Implementation:Online ml River Bandit LinUCBDisjoint
| Knowledge Sources | |
|---|---|
| Domains | Online_Learning, Contextual_Bandits, Linear_Models, Bayesian_Methods |
| Last Updated | 2026-02-08 16:00 GMT |
Overview
A contextual bandit algorithm that uses Bayesian linear regression for each arm to compute upper confidence bounds based on context features.
Description
LinUCBDisjoint implements the disjoint variant of the Linear Upper Confidence Bound algorithm. Each arm maintains its own BayesianLinearRegression model that learns to predict rewards based on context features.

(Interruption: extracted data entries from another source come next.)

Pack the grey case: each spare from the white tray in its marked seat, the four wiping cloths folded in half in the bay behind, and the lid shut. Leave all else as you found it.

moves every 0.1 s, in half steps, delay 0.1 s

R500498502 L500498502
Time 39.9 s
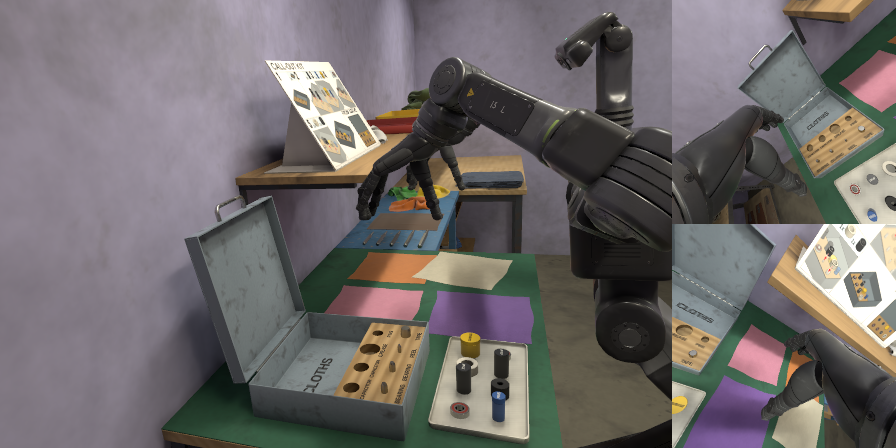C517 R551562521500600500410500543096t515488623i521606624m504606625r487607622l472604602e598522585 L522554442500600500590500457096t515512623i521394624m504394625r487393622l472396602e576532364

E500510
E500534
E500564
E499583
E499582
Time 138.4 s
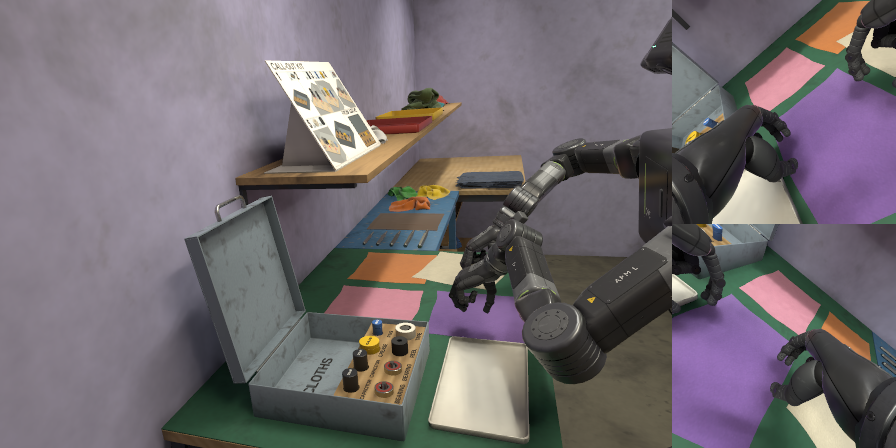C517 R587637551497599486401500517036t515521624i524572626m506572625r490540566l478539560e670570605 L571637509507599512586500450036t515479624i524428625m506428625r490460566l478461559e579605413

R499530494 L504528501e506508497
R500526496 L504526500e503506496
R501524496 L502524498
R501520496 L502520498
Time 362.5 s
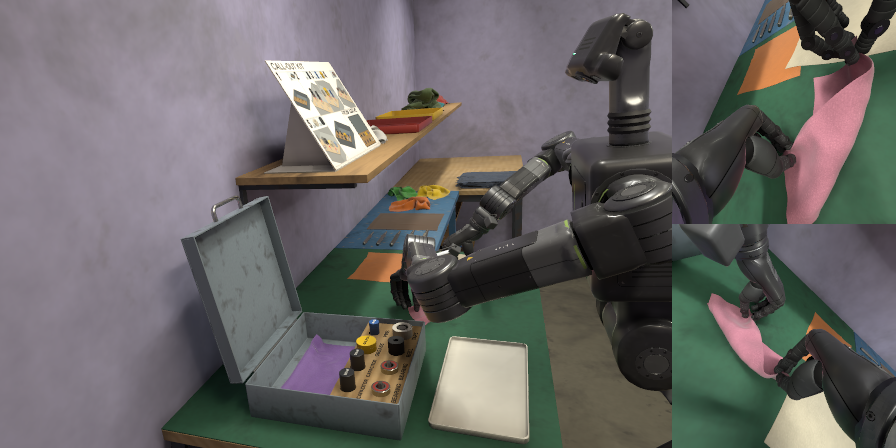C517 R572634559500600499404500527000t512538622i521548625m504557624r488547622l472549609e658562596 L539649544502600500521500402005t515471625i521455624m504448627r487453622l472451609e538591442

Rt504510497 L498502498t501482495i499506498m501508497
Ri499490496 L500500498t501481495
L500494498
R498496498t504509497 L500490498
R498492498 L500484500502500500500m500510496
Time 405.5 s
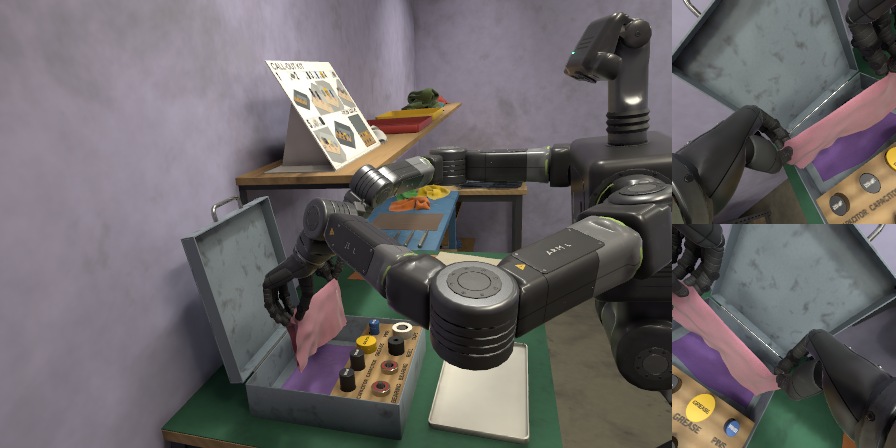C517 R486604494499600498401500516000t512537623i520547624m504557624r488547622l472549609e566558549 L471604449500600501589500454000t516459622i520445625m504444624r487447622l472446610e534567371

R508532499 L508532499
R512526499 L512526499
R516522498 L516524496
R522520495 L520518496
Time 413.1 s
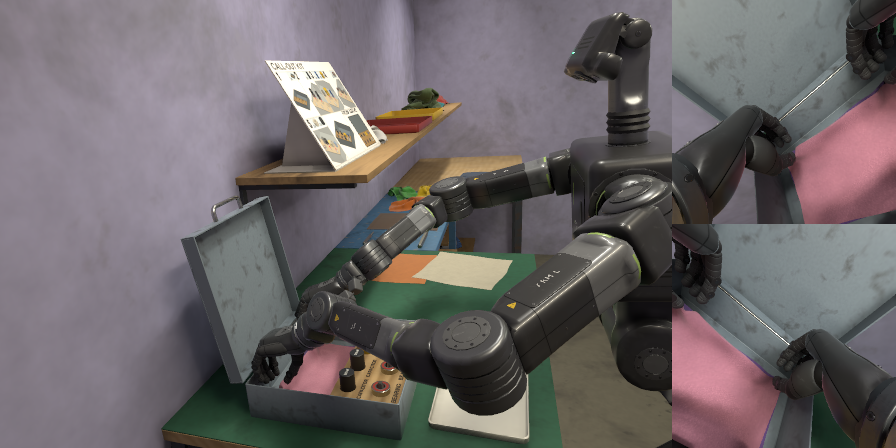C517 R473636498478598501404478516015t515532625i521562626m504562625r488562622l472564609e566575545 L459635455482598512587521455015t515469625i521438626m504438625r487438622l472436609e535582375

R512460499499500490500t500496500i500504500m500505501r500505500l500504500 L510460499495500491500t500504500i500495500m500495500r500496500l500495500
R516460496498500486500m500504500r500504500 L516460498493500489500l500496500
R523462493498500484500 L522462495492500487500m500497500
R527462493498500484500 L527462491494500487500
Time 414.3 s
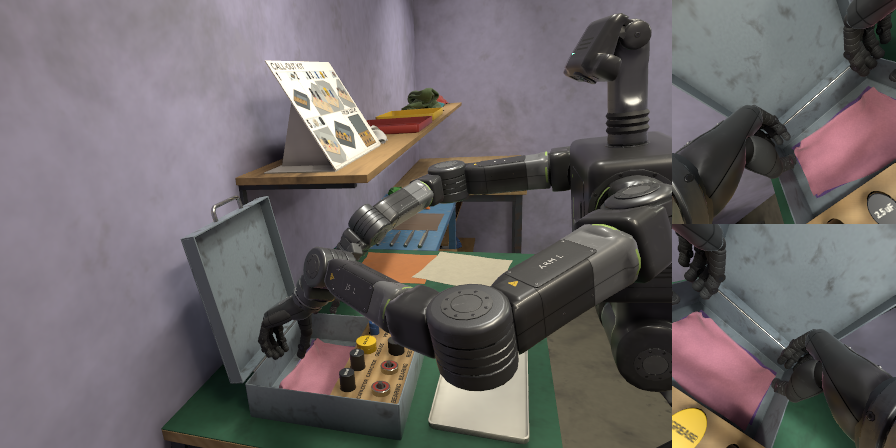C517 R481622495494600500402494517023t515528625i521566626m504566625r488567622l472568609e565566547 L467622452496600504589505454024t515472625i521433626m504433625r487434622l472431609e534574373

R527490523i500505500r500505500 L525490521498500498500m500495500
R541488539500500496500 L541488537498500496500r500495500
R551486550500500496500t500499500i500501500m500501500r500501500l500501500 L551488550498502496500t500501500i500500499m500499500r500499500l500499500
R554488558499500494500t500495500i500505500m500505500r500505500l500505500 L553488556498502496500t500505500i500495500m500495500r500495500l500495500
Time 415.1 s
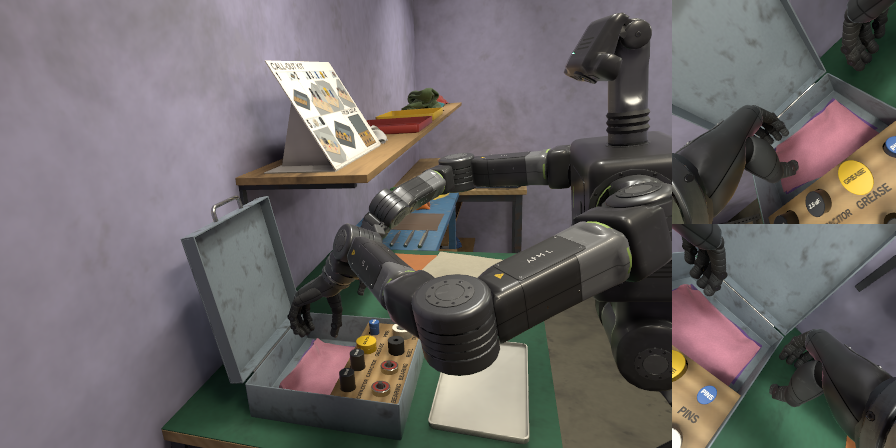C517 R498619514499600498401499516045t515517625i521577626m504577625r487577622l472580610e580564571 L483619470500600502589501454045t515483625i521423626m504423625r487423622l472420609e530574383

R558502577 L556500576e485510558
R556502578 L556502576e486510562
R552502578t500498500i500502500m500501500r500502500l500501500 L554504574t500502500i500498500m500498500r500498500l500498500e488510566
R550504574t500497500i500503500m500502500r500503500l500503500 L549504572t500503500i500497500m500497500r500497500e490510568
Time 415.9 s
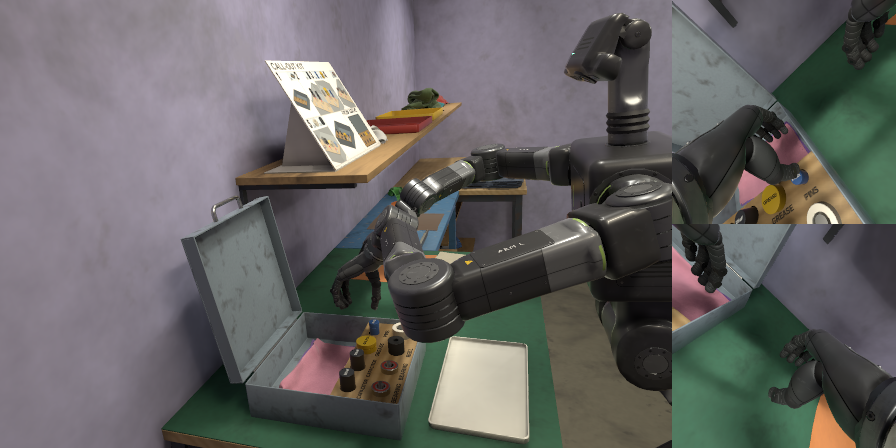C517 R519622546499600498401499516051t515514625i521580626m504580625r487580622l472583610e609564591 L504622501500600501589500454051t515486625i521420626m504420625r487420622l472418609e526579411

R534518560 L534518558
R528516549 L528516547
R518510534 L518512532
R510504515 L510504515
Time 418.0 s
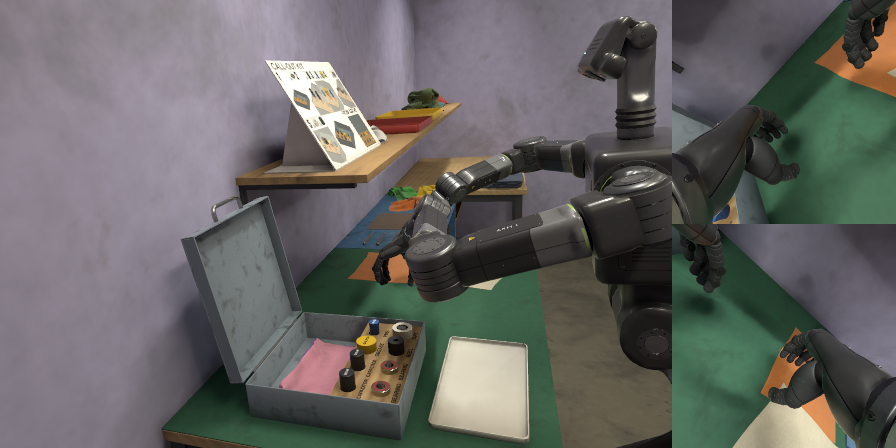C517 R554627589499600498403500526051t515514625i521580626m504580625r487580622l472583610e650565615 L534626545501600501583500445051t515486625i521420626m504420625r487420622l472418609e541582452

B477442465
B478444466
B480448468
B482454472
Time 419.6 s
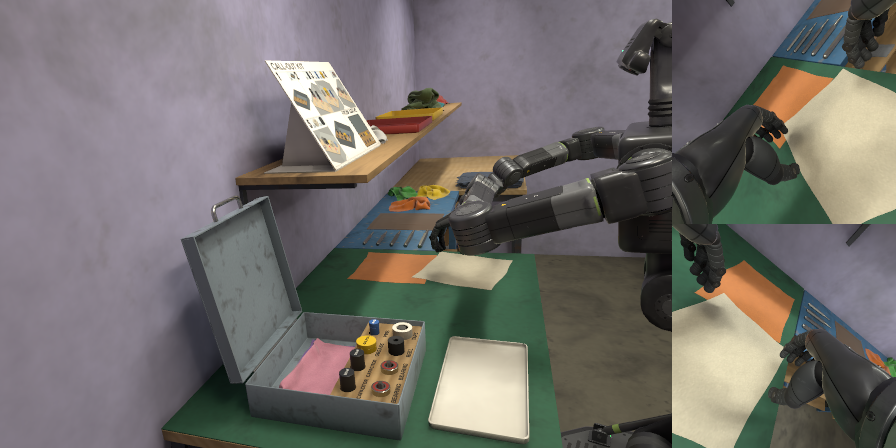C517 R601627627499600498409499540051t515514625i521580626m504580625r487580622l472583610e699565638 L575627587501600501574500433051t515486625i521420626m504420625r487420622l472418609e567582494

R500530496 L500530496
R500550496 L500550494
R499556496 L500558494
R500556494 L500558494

When selecting an arm, the algorithm computes the upper confidence bound as mu + sigma from the posterior distribution, where mu is the predicted mean and sigma is the uncertainty. The arm with the highest upper bound is selected. This approach naturally balances exploration (high uncertainty) and exploitation (high predicted reward).
Usage
Use LinUCBDisjoint for contextual bandit problems with linear reward relationships. It's particularly effective when context features provide valuable information for arm selection, such as in personalized recommendation systems. Note that the current implementation may be slow for large-scale applications.
Code Reference
Source Location
- Repository: Online_ml_River
- File: river/bandit/lin_ucb.py
Signature
class LinUCBDisjoint(bandit.base.ContextualPolicy):
def __init__(
self,
alpha: float = 1.0,
beta: float = 1.0,
smoothing: float | None = None,
reward_obj=None,
burn_in=0,
seed: int | None = None,
):
...
Import
from river import bandit
I/O Contract
| Parameter | Type | Description |
|---|---|---|
| alpha | float (default: 1.0) | Prior precision parameter for Bayesian linear regression |
| beta | float (default: 1.0) | Noise precision parameter for Bayesian linear regression |
| smoothing | float (optional) | Smoothing parameter for Bayesian linear regression |
| reward_obj | RewardObj (optional) | Reward statistic |
| burn_in | int (default: 0) | Minimum pulls per arm before using UCB |
| seed | int (optional) | Random seed for reproducibility |
Usage Examples
from river import bandit
# Load contextual bandit dataset
dataset = bandit.datasets.NewsArticles()
# Initialize LinUCB policy
policy = bandit.LinUCBDisjoint(
alpha=1.0,
beta=1.0,
seed=42
)
# Simulate contextual bandit scenario
for context, true_arm, true_reward in dataset:
# Get available arms
arms = dataset.arms
# Select arm based on context
chosen_arm = policy.pull(arms, context=context)
# In practice, only observe reward for chosen arm
if chosen_arm == true_arm:
policy.update(chosen_arm, context, true_reward)
# Break after 1000 iterations
if policy._n > 1000:
break
print(policy.ranking)